The remit of Section II was severely restricted, as the Gestapo maintained responsibility for monitoring and dealing with all foreigners in the occupied territory. During the occupation, 15,000 communist suspects from Belgrade were processed by Section IV, with that section responsible for over eighty per cent of all tasks undertaken by the SP UGB. The SP UGB was housed in a building at the corner of Takovska and Dalmatinska Streets. Belgrade. Although the SP UGB was tied to the administration of the City of Belgrade, it began to send teams of agents to regional centres, such as Niš, Kragujevac, Šabac, Valjevo, Požarevac and Leskovac. Šterić was sent to head the SP UGB office in Kragujevac. Formally, these teams were subordinated to the area and district chiefs of the puppet administration, which mirrored the military area and district commands, but they were in regular contact with the local offices of the Gestapo in the various towns, and also sent reports to SP UGB headquarters. The SP UGB even tried to extend its reach to Yugoslav forced labourers and prisoners of war held in Germany.

==Operations==
The SP UGB operated on its own initiative to arrest, torture and interrogate communists, but was sometimes ordered by the Gestapo to arrest specific people. For example, in November 1941, the head of Einsatzgruppe Serbien directed the SP UGB to conduct an investigation into the "Snaga i svetlost" power station, where, according to German information, there was a grouping of communists. The SP UGB subsequently arrested several suspected communists and sent them to the Banjica concentration camp. However, while the SP UGB had a certain amount of autonomy in the arrest of people, they did not have any such autonomy in the release of prisoners from the Banjica camp. The SP UGB would make a recommendation, often accompanied by the views of the puppet regime, but only the Gestapo could approve release. In some cases, the Gestapo would refuse such requests without an explanation. Jovanović later established the State Security Service (Služba državne bezbednosti, SDB), and after its establishment, the SP UGB regularly exchanged information with it.
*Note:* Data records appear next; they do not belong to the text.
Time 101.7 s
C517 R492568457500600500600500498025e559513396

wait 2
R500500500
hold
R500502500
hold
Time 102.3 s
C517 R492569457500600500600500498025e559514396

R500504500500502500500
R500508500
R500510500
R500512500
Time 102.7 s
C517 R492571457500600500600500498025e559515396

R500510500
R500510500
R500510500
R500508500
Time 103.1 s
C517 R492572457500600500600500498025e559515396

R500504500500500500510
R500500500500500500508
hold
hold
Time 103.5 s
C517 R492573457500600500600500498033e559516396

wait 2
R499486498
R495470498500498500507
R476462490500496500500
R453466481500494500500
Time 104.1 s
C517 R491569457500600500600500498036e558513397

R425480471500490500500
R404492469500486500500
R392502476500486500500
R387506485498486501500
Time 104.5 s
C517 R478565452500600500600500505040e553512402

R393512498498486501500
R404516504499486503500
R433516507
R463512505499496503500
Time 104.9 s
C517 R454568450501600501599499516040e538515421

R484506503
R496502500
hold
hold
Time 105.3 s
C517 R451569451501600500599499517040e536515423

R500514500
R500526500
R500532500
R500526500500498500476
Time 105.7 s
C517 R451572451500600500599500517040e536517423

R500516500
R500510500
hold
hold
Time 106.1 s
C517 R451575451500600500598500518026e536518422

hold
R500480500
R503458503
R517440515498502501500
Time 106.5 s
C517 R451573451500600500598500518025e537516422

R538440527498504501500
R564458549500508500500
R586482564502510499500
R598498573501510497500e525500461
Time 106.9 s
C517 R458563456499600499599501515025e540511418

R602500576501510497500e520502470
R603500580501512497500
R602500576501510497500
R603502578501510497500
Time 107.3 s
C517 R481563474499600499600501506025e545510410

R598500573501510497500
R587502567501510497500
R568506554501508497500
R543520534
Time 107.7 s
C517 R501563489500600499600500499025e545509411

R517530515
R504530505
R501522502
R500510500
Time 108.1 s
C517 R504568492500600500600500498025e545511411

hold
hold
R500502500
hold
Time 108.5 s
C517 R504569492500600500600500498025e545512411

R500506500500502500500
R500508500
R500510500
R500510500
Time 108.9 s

The SP UGB also exchanged information with the collaborationist Serbian Volunteer Corps, the German military intelligence bureau, the Abwehr, and Mihailović's Chetniks. SP UGB agents were awarded cash bonuses for their efforts in combating communists. Jovanović's influence over the operations of the SP UGB was undeniable, particularly during round-ups and arrests in Belgrade, and also in decisions made about the categorisation and shooting of prisoners at the Banjica concentration camp, where many communists and others were taken by the SP UGB after interrogation. On September 11, 1943, Special Police, alongside Serbian State Guard and battalion of Posava brigade of Chetniks, blockaded pro-Partisan village of Vranić, near Belgrade. One villager was killed by Chetniks and around a dozen were arrested, 4 of which were taken to prison Special Police, where they were interrogated and tortured, and later isolated at Banjica concentration camp. During the war, 31 villagers of Vranić were imprisoned at Banjica, six of them were executed by the Germans. From spring of 1944 onwards, executive department of Special Police was involved in several executions of inmates from Banjica camp on two locations in Belgrade.